Week 13

Upstream Waste

When people first get started trying to reduce their waste, they usually think about buying less stuff that they’ll eventually have to throw away. But as I’ve started to learn over time, responsible disposal is only part of the equation. Even if you recycle, compost or reuse whatever it is you bought, it doesn’t cancel out the fact that a lot of resources went into producing it in the first place.

For example, paper is a renewable resource, but that doesn’t mean composting your paper towels completely offsets the trees that were cut down and all the other energy that went into producing them. I’ve also read that if you have to choose, buying something that is made from recycled materials is better than buying something that is recyclable.

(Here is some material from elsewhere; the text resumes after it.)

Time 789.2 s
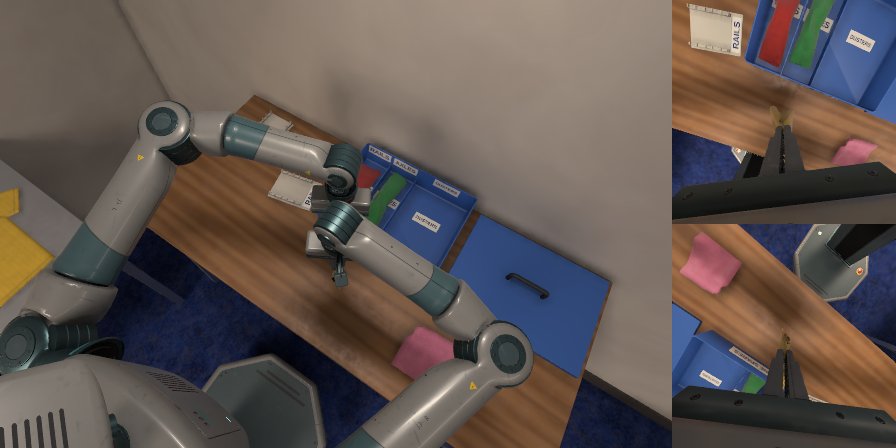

This week’s challenge was further educating myself on this topic, which is known as upstream waste. Here is a short list of what I learned:

  • Paper products: Climate Fwd. was on the same wavelength again this week with its article on paper towels. Yes they are compostable, but it takes a long time for a newly planted tree to mature and absorb as much carbon dioxide as its more mature relatives. We bought bamboo paper towels a while ago, and my mother-in-law gave me some handmade cloth napkins for my birthday, so using these items more often will definitely help. We have not made the switch from Kleenex or toilet paper, but will look for recycled paper products in these categories moving forward.
  • Plastic: Plastic straws, bags, cups and other single-use plastic gets a lot of media attention when it ends up in the ocean, air, and virtually everywhere in between. It’s gotten so much attention, in fact, that in surveys people (incorrectly) say it has a bigger impact on climate change than fossil fuels. But plastic isn’t entirely evil, and in some cases can be the better choice. For example, a paper bag has to be used multiple times to have the same carbon footprint as a plastic bag used once. And glass is much heavier and therefore takes more fuel to transport than plastic. When buying single-use plastics, I make sure to opt for the recyclable ones (clear 1, 2 and 5 plastics where I live) and avoid the others (6, 7 and black/opaque plastic regardless of number).
  • Almond milk: We switched from cow’s milk to non-dairy milk a few months ago in an effort to reduce our consumption of animal products. Like many people, we landed on almond milk as our preferred alternative. But then this article came out about the massive amounts of water required to process almonds, and that the bees that pollinate them have been dying by the billions. So it’s back to soy milk we go.
  • Food: When we first started composting, I thought that was the answer to all the food that went uneaten in my house. But more recently, I’ve learned that stopping food waste long before it hits the compost bin is the ultimate solution. I joined a local food waste Facebook group where people give away food that they don’t like or have too much of before it goes bad. I also learned about programs in my county that donate food to food shelves or farms as animal feed so it doesn’t go to waste.
  • Clothes: Sure, I can donate, sell or recycle my clothes when I am done wearing them. But it’s better to buy high-quality, synthetic-free clothing in the first place, which is produced more responsibly and will last longer, making any added price worth it. Brands like Alternative Apparel, People Tree, Patagonia and DL 1961 jeans are some to look for. Avoid H&M, Zara and other fast-fashion retailers at all costs!

What other factors play into your purchase decisions other than how you will dispose of them when they’ve reached the end of their life cycle?